DESCRIPTION (provided by applicant): Evidence is mounting that tumor growth is driven by cancer stem cells (CSCs).These cells are believed to act as the driving force for tumor growth because they are resistant to therapy and are able to self renew. Prior to the discovery of CSCs, the clonal model of tumor progression held the majority of support. This model posits that every cell within a tumor has the capacity for self-renewal and therefore, if not killed during therapy, can repopulate the tumor with subclones resistance to the therapy. The CSC model maintains that a tumor consists of a hierarchy of cells. The CSCs within the tumor are the cells that are able to regenerate themselves and co-produce non-CSC progeny which make up a good deal of the remaining tumor bulk. Because CSCs are a sub population within a group of tumor cells, they are marked with two different molecules that are attached to the outside of the cell. We propose an imaging system based on antibodies that have high affinity for two of these markers which we will develop. We will also develop a third antibody for a small reporting molecule that will be labeled with a dye. This antibody will be divided in half and each half will be fused to the antibodies for the two cell surface markers. When the cell surface markers are bound by the antibodies the two halves will be brought in close proximity and form a binding pocket for the small reporting molecule. We will prove this system works by visualizing whether the small reporting molecule binds by viewing the process on human tumor cells in a microscope. The small reporting molecule will bear a dye that will enable its visualization. The process is outlined below in Aims 1-3. Aim 1. Prepare and test antibodies to the cell surface markers and the small reporting molecule. Aim 2 Fuse the half-antibodies to the whole antibodies and retest to show that binding ability has not been hampered. Aim 3 Add the fused antibodies and dye-labeled small reporting molecule to the human cancer cells and view the process under the microscope to determine whether the system can work. If we are able to make this imaging system work, it can then be tested in animal models of human cancer. If successful, it also be used in humans to view the levels of CSCs during and after therapy. This will be particularly useful when anti-CSC therapies are developed.

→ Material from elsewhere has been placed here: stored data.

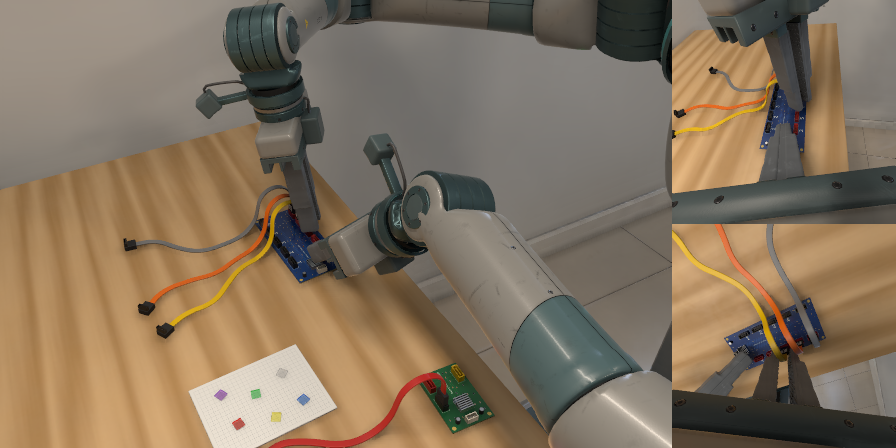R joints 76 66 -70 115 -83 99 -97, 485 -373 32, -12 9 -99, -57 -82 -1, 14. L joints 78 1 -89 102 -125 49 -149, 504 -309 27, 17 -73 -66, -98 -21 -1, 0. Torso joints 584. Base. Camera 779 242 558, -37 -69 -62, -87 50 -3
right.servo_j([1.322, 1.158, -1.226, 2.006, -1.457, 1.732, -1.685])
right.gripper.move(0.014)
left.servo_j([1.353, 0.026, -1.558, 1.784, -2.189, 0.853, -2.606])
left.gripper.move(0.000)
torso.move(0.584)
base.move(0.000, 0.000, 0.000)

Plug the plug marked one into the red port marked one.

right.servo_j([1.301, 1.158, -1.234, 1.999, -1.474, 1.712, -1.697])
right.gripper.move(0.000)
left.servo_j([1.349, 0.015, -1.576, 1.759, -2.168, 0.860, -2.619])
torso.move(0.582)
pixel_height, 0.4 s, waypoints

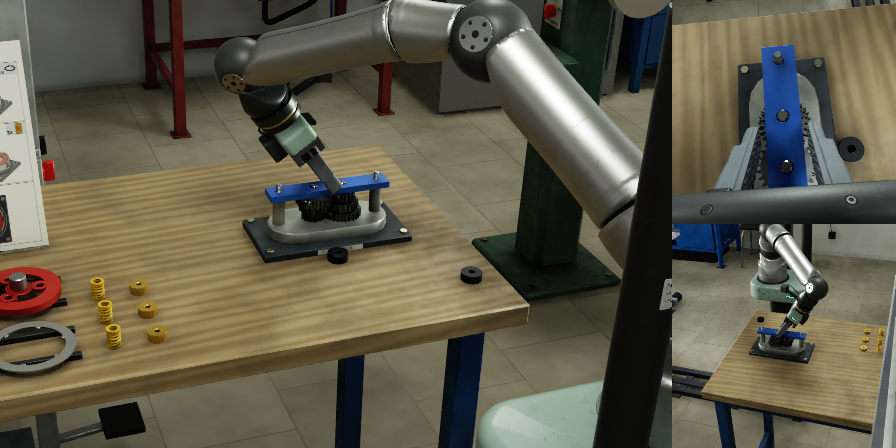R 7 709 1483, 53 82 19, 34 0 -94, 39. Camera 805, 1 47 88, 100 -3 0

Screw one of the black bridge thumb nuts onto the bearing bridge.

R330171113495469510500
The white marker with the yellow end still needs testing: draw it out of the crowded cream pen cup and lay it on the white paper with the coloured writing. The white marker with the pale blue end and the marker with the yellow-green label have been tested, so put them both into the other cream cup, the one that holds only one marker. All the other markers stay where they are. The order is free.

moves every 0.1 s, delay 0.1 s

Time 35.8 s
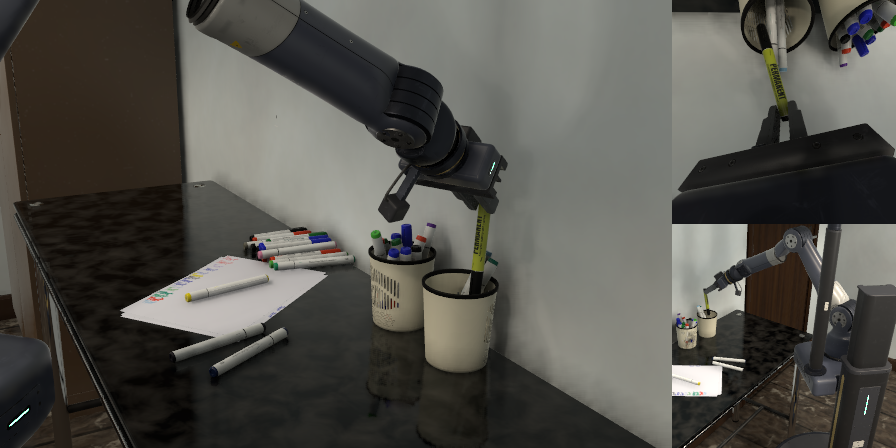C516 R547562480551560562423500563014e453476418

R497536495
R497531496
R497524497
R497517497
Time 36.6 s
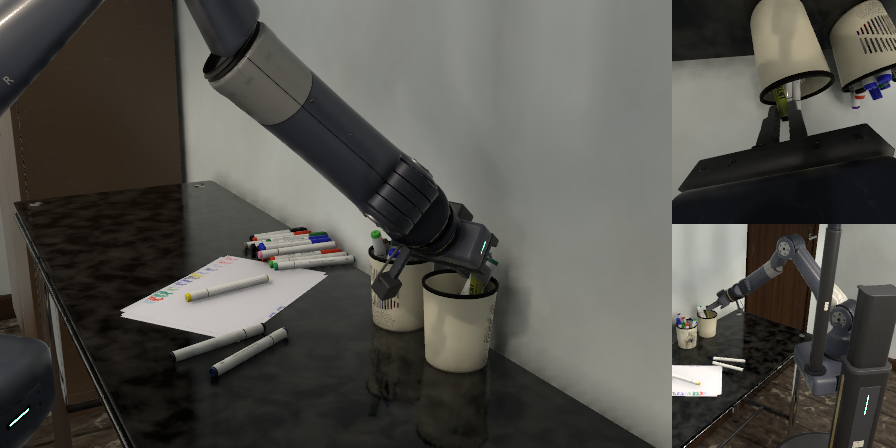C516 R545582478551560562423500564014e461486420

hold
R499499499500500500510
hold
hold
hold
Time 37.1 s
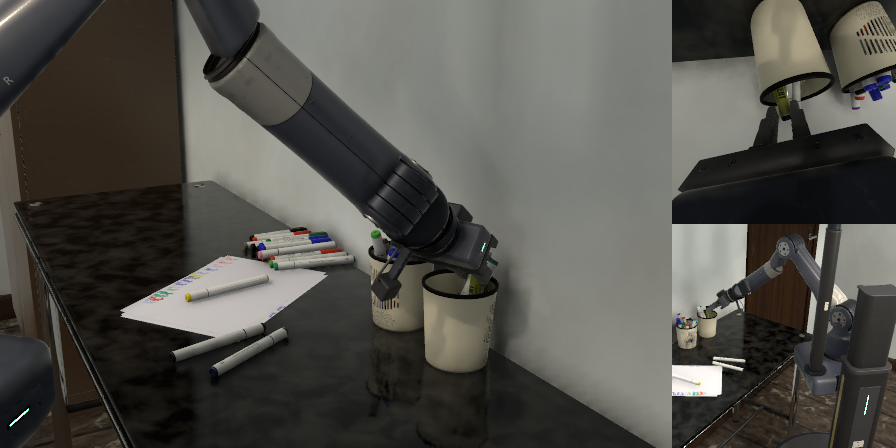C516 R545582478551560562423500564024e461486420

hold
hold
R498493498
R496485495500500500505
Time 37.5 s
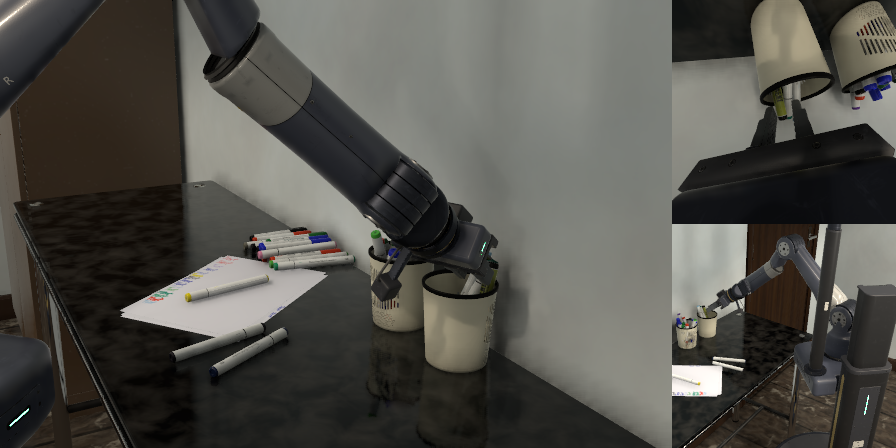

描述（由申请人提供）：越来越多的证据表明肿瘤生长是由癌症干细胞（CSC）驱动的。这些细胞被认为是肿瘤生长的驱动力，因为它们对治疗有抵抗力并且能够自我更新。在发现 CSC 之前，肿瘤进展的克隆模型获得了大多数支持。该模型假设肿瘤内的每个细胞都具有自我更新的能力，因此，如果在治疗期间没有被杀死，则可以用对治疗具有抗性的亚克隆重新填充肿瘤。 CSC 模型认为肿瘤由细胞层次结构组成。肿瘤内的 CSC 是能够自我再生并共同产生非 CSC 后代的细胞，这些后代构成了剩余肿瘤体积的很大一部分。由于 CSC 是一组肿瘤细胞中的一个亚群，因此它们被附着在细胞外部的两种不同分子标记。我们提出了一种基于抗体的成像系统，该抗体对我们将开发的其中两种标记物具有高亲和力。我们还将开发一种用于小报告分子的第三种抗体，该抗体将用染料标记。该抗体将被分成两半，每一半将与两种细胞表面标记物的抗体融合。当细胞表面标记物与抗体结合时，两半将紧密靠近并形成小报告分子的结合袋。我们将通过在显微镜下观察人类肿瘤细胞上的过程来可视化小报告分子是否结合，从而证明该系统的工作原理。小报告分子将带有染料，使其可视化。下面的目标 1-3 概述了该过程。目标 1. 制备并测试细胞表面标记物和小报告分子的抗体。目标 2 将半抗体与全抗体融合并重新测试以表明结合能力没有受到阻碍。目标 3 将融合的抗体和染料标记的小报告分子添加到人类癌细胞中，并在显微镜下观察过程以确定系统是否可以工作。如果我们能够使这种成像系统发挥作用，就可以在人类癌症动物模型中对其进行测试。如果成功，它也可用于人类，以观察治疗期间和治疗后的 CSC 水平。当开发出抗 CSC 疗法时，这将特别有用。